Hematological Cancers
Plasma from 201 pediatric patients with diverse lymphoma subtypes (Mussolin et al., 2013) and 155 children with Hodgkin lymphoma (Primerano et al., 2016) had significantly higher cfDNA concentrations than plasma from healthy controls. Pathogenic NPM-ALK fusion genes were detected in plasma collected from patients with anaplastic large cell lymphoma by Mussolin et al. (Mussolin et al., 2013).
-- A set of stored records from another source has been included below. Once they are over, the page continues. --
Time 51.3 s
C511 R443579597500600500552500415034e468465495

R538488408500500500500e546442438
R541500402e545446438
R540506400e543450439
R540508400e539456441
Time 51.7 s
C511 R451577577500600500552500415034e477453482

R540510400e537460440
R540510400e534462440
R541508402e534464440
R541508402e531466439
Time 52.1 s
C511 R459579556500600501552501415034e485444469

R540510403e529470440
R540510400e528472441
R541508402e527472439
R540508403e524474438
In the same study, high cfDNA levels were concordant with poor prognosis in patients with Hodgkin lymphoma (Mussolin et al., 2013), and they were present at diagnosis in plasma from B cell non-Hodgkin lymphoma patients, but decreased after treatment (Machado et al., 2010).
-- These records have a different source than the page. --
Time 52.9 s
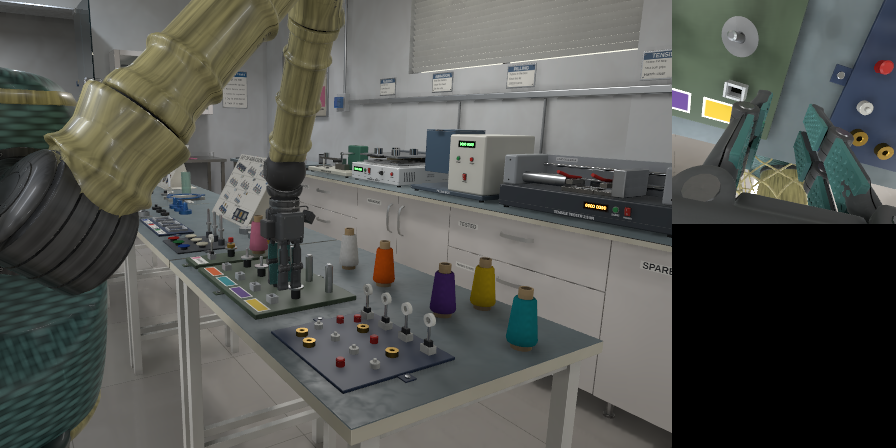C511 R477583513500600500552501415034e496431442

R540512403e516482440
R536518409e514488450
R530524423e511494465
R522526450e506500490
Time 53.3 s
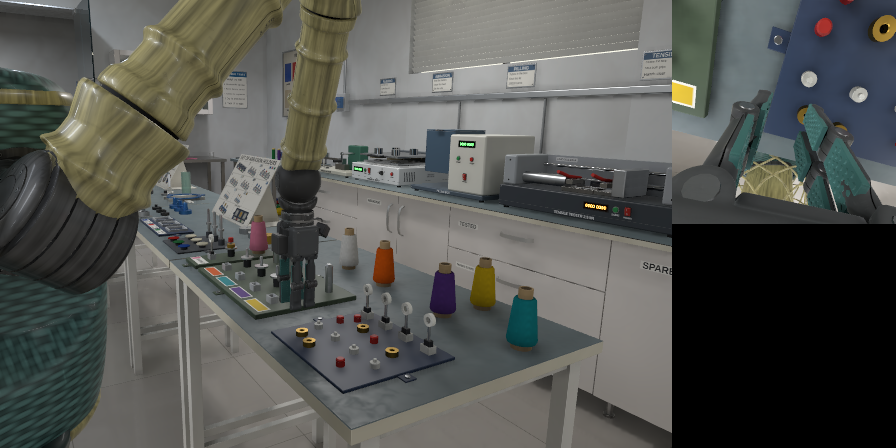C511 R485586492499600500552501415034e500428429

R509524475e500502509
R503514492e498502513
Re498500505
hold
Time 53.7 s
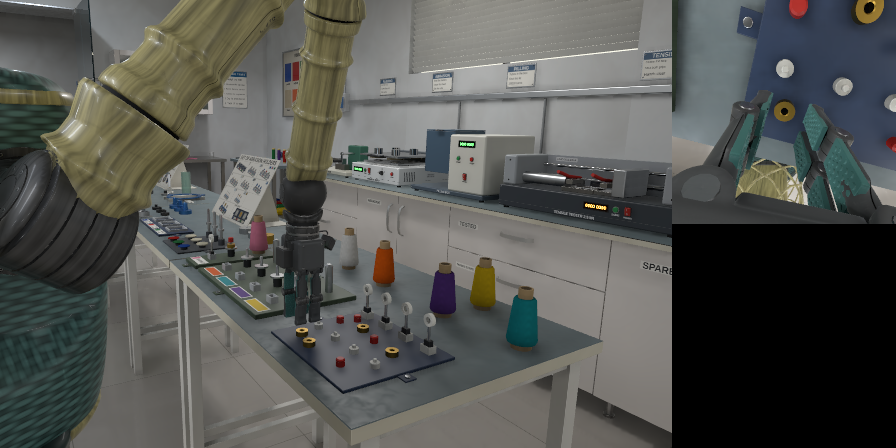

Despite leukemia being the most common childhood cancer, ctDNA analyses have mainly been studied for pediatric solid tumors. In adult blood cancers, the evidence supports concordance between plasma cfDNA levels and disease progression in acute myeloid leukemia (AML) (Mueller et al., 2006; Fleischhacker and Schmidt, 2007; Jiang et al., 2012). Nakamura et al. demonstrated the prognostic value of ctDNA in AML, with ctDNA reflecting clonal dynamics in the bone marrow, predicting relapse and survival post-allogeneic stem cell transplant and showing concordance with MRD status (Nakamura et al., 2019). By strong correlation with conventional MRD testing in the bone marrow, the results suggest that ctDNA analysis in peripheral blood may eventually replace MRD monitoring in the bone marrow. Although this study was performed retrospectively, the evidence suggests the potential for prospective investigation. This potential was recently realized in a Phase 1b study involving 40 AML patients. The results showed that MAFs in plasma ctDNA were comparable to those in bone marrow and that lower ctDNA MAFs were an accurate marker of clinical response after the first cycle of treatment (Zeidan et al., 2020).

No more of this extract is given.